Of the women I talked with, some were able to pump at work for months or years without much hassle. But I discovered that many women lacked adequate support system. I had a hard time finding women who, when at the end of their ropes, had a breastfeeding support person suggest that, for their own mental and physical health, they close the breastfeeding chapter in their lives.

Changing and improving laws to protect women’s rights to pump at work is an important part of this picture. Organizations like the  US Breastfeeding Committee work to do so. But those improvements can’t solve everything. Working mothers are crazy busy during the day — we have to be more productive because we no longer have unlimited hours to pour into work. Every job is different, and some involve demands that are going to make pumping at work difficult no matter how great the employer is.

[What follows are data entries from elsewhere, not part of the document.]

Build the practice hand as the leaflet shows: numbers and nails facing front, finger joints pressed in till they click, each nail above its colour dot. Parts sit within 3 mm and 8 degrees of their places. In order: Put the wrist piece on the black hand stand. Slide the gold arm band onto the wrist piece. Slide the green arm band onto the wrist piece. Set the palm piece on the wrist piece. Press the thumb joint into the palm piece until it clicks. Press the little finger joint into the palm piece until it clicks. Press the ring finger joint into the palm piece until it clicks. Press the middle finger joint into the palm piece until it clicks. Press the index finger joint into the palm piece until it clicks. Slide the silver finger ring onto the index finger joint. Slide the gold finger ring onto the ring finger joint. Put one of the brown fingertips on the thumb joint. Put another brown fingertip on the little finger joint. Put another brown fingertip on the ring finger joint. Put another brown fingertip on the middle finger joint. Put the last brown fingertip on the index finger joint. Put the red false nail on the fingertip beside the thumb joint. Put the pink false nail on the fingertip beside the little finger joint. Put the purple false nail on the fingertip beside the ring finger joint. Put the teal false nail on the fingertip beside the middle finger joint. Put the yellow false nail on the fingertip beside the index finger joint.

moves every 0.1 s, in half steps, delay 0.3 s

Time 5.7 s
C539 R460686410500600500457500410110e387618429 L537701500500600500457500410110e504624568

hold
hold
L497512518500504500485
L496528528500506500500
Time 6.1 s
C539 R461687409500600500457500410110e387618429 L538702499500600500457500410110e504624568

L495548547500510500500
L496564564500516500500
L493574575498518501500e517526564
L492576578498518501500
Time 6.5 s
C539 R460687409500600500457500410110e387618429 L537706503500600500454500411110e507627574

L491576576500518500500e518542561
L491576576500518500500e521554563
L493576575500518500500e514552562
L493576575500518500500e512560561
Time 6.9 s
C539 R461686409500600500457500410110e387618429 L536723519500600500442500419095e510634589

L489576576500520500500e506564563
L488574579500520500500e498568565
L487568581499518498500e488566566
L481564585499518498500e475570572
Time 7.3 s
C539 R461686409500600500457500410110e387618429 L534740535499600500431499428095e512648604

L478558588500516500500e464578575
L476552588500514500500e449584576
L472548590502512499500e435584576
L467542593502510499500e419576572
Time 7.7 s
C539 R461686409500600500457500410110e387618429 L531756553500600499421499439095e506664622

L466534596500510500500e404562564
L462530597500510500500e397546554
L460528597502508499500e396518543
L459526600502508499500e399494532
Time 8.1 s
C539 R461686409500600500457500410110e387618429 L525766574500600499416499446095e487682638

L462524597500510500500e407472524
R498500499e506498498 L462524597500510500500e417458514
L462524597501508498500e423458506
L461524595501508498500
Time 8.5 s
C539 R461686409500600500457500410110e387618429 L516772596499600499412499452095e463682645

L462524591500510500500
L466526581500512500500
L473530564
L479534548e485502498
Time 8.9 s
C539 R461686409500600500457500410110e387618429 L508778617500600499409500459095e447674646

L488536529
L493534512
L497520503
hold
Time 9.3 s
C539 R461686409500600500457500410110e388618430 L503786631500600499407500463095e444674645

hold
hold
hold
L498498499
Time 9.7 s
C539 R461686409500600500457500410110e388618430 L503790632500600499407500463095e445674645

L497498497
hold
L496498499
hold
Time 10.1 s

I am a big breastfeeding advocate, and I love that some working mothers can meet their breastfeeding goals. But I am also a big working mother advocate, period. Working moms are not just milk-production systems. They are people with professional goals, with bills to pay, with needs for physical and emotional rest. I believe the conversation should involve both breastfeeding and the unique challenges working mothers face. If it doesn’t, we need to make room.

A friend of mine summed up her decision to stop pumping at work this way: “I knew it was time when I had pushed myself as far as I could go, and I weighed my options with the big picture of my own emotional and physical health in mind.”

That, my friends, is self-awareness and self-care, and we need to celebrate and even push working moms to practice it, in the same ways that we celebrate and advocate for breastfeeding.